Ce fut clairement le cas. Le maire Bernard Poignant a mis le candidat Copéiste de l’UMP face à ses flagrantes contradictions. Ce dernier voulant essayer le surf électoral en jouant le tube du moment sur la fiscalité, et donc ici même au niveau local, laissant entrevoir au passage une conception particulièrement inquiétante de la qualité du service public rendu aux Quimpérois-e-s.

Bernard Poignant a cité le candidat de l’UMP qui en Décembre 2012, avec la même hausse de 1% de l’impôt pour ce même débat sur les orientations budgétaires avait salué la gestion du denier public local. Même orientation budgétaire, mais analyse radicalement opposée.. Le vent électoral semble souffler fort.. Ou comme le disait Dutronc, «la veste craque de tout côté tant elle est retournée »..

Ensuite, puisque Ludovic Jolivet faisait montre de ses craintes face à la baisse des dotations de l’état aux collectivités, Bernard Poignant a évoqué la tentative de parlementaires UMP de baisser davantage ces dotations.. Soit de 900 Millions d’Euros (en plus Du milliard 5 déjà programmé). Le parti de ce même candidat voulant donc stopper les énergies locales de proximité.

Enfin, Bernard Poignant a démontré qu’une hausse de 1% de la fiscalité locale pèse en fait d’un peu plus de 8 Euros annuel pour un couple à revenu moyen sur Quimper. Mais qu’en revanche, les investissements servaient à mettre en place une politique d’attractivité, une politique sociale avec un budget du CCAS en constante hausse, l’accompagnement des enfants de la cité au centre de nos politiques, des projets structurants pour la ville etc..

En face, la seule réponse, qui reste complètement en surface tient en fait à l’arrêt des investissements. Ainsi, la seule option serait donc l’immobilisme absolu, ne projetant ainsi pas la ville vers les enjeux du 21ème siècle.

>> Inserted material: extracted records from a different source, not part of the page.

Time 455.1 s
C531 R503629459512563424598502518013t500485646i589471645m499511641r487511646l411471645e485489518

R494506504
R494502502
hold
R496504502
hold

Hier s’affrontaient d’une part une ambition pour Quimper, des projets multiples au service des habitants, portés avec hauteur de vue et responsabilité par le chef de file de la majorité ; et d’autre part du conservatisme à tous les étages, un discours lénifiant d’immobilisme, sans aucune proposition alternative ou projet porteur pour servir les habitants de notre citée tant aimée.

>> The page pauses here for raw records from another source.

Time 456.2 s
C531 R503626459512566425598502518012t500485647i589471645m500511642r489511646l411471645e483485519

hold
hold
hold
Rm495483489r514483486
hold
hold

Bref, un débat riche d’enseignement et qui en dit déjà long..

 

Rassembler..

La capacité à rassembler est en politique une qualité indispensable. Elle démontre pour celui qui autour de lui fédère toute une équipe une confiance, une volonté de suivre un leader auquel on croit et qui porte un message d’avenir.

C’est précisément ce qu’a réussi Bernard Poignant en rassemblant autour de son nom, non seulement le parti socialiste, mais aussi une importante diversité des forces de gauche de Quimper sur des valeurs humanistes et progressistes. Allant du Parti Communiste aux démocrates du centre, en passant par le parti radical de gauche et des régionalistes de gauche.

Cette large union permettra ensuite d’aller ensemble au-devant des Quimpérois. Il serait étonnant et peu crédible de se lancer dans de vastes propositions avant même d’avoir réuni les forces politiques qui vous accompagnent.

Parallèlement, le parti socialiste de Quimper continue sa campagne d’incitation à l’inscription sur les listes électorales, soucieux des enjeux démocratiques des scrutins qui arrivent en 2014. Il ne faut jamais avoir peur de la démocratie et nous nous honorons de mener cette campagne civique et citoyenne dans les quartiers Quimpérois.

C’est pourquoi, forts de nos valeurs, que nous assumons et portons au service des habitant-e-s, nous sommes, pour notre part en ordre de marche, unis et rassemblés, dans la cohérence et tournés vers l’avenir de la ville et de l’agglomération.